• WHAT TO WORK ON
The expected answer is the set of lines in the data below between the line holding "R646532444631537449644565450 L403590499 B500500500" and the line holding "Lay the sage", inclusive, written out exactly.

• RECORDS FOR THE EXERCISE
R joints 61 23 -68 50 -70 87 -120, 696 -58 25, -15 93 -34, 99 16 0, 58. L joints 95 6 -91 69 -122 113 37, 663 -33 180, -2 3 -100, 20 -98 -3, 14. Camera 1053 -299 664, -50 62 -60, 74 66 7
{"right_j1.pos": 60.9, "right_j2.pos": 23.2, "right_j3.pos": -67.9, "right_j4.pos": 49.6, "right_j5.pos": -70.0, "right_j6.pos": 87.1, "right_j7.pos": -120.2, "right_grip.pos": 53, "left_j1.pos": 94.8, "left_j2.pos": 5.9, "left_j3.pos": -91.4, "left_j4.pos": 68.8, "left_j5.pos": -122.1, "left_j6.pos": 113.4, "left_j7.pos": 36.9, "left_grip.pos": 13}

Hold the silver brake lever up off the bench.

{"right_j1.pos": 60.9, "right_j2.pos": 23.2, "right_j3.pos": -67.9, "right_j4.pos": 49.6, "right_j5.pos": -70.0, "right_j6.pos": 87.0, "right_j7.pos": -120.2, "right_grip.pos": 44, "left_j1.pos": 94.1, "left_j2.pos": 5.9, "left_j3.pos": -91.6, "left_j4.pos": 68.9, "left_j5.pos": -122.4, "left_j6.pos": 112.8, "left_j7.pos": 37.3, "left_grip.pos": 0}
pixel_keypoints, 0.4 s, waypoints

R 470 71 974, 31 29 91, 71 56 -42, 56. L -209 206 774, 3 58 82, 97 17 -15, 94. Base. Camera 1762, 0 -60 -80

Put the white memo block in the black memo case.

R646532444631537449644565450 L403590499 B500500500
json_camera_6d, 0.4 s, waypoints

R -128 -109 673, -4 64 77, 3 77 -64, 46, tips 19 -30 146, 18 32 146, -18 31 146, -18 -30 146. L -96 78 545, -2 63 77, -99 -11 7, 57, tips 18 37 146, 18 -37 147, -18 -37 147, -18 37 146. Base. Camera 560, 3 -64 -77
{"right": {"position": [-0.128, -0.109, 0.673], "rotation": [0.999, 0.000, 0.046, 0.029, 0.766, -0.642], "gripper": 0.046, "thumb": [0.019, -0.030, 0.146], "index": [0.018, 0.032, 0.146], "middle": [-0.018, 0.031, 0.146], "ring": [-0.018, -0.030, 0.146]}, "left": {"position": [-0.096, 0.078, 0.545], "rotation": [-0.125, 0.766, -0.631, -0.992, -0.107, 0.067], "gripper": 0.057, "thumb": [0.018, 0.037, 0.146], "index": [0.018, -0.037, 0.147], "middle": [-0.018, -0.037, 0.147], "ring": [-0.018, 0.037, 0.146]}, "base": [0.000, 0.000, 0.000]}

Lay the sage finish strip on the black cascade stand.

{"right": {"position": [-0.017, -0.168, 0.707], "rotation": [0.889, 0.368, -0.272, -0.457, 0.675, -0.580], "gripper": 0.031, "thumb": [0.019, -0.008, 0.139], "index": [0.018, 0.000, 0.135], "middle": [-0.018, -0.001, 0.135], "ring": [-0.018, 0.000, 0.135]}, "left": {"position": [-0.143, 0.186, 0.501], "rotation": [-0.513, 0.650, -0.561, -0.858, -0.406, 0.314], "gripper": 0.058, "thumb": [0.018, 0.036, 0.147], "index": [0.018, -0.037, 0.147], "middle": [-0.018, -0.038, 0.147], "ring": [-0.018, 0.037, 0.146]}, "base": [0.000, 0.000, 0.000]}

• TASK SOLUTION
R646532444631537449644565450 L403590499 B500500500
json_camera_6d, 0.4 s, waypoints

R -128 -109 673, -4 64 77, 3 77 -64, 46, tips 19 -30 146, 18 32 146, -18 31 146, -18 -30 146. L -96 78 545, -2 63 77, -99 -11 7, 57, tips 18 37 146, 18 -37 147, -18 -37 147, -18 37 146. Base. Camera 560, 3 -64 -77
{"right": {"position": [-0.128, -0.109, 0.673], "rotation": [0.999, 0.000, 0.046, 0.029, 0.766, -0.642], "gripper": 0.046, "thumb": [0.019, -0.030, 0.146], "index": [0.018, 0.032, 0.146], "middle": [-0.018, 0.031, 0.146], "ring": [-0.018, -0.030, 0.146]}, "left": {"position": [-0.096, 0.078, 0.545], "rotation": [-0.125, 0.766, -0.631, -0.992, -0.107, 0.067], "gripper": 0.057, "thumb": [0.018, 0.037, 0.146], "index": [0.018, -0.037, 0.147], "middle": [-0.018, -0.037, 0.147], "ring": [-0.018, 0.037, 0.146]}, "base": [0.000, 0.000, 0.000]}

Lay the sage finish strip on the black cascade stand.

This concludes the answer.